The reason Tim breeds this species is that they are one of the most widespread species of butterfly, found right across the world, and do not impact the native butterflies when they are released. They are recorded as being found almost anywhere, from the seashore and town gardens, to the tops of the highest mountains in Europe & Africa.

Painted Lady has been assessed for the IUCN Red List of Threatened Species in 2020 and is listed as Least Concern, and is the only butterfly species ever to have been recorded from Iceland. 

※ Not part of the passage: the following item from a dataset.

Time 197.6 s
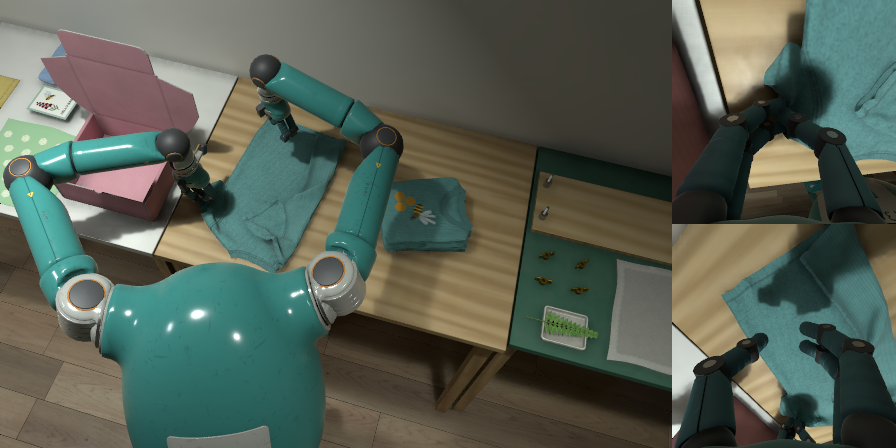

The butterflies feed on a wide variety of flowers, over 300 recorded host plants, and the caterpillars feed on thistles, mallows and Viper's-bugloss, as well as a wide variety of cultivated plants. An adults life span has been observed to last from 14 to 28 days. 

After release, the female butterflies can lay anywhere from 200 to 500 eggs throughout her lifespan. It takes up to a week for the eggs to hatch, then the caterpillar stage lasts for around 10 to 14 days, then will then spin a silk chrysalis for themselves in a quiet, sheltered spot & after 7 to 10 days the adult butterfly emerges.

And so they will continue until the generation that is ready to migrate in the Autumn takes to the wing to start the journey of up to 9,000 miles to their winter grounds ~ these incredible creatures can fly for up to 12 hours a day using the sun to navigate back to Africa.

Richard Fox, Surveys Manager at Butterfly Conservation, reports, “This tiny creature weighing less than a gram with a brain the size of a pinhead and no opportunity to learn from older, experienced individuals, undertakes an epic intercontinental migration in order to find plants for its caterpillars to eat. Once thought to be blindly led, at the mercy of the wind, into an evolutionary dead-end in the lethal British winter, this amazing combination of mass-participation citizen science and cutting edge technology has shown Painted Ladies to be sophisticated travellers."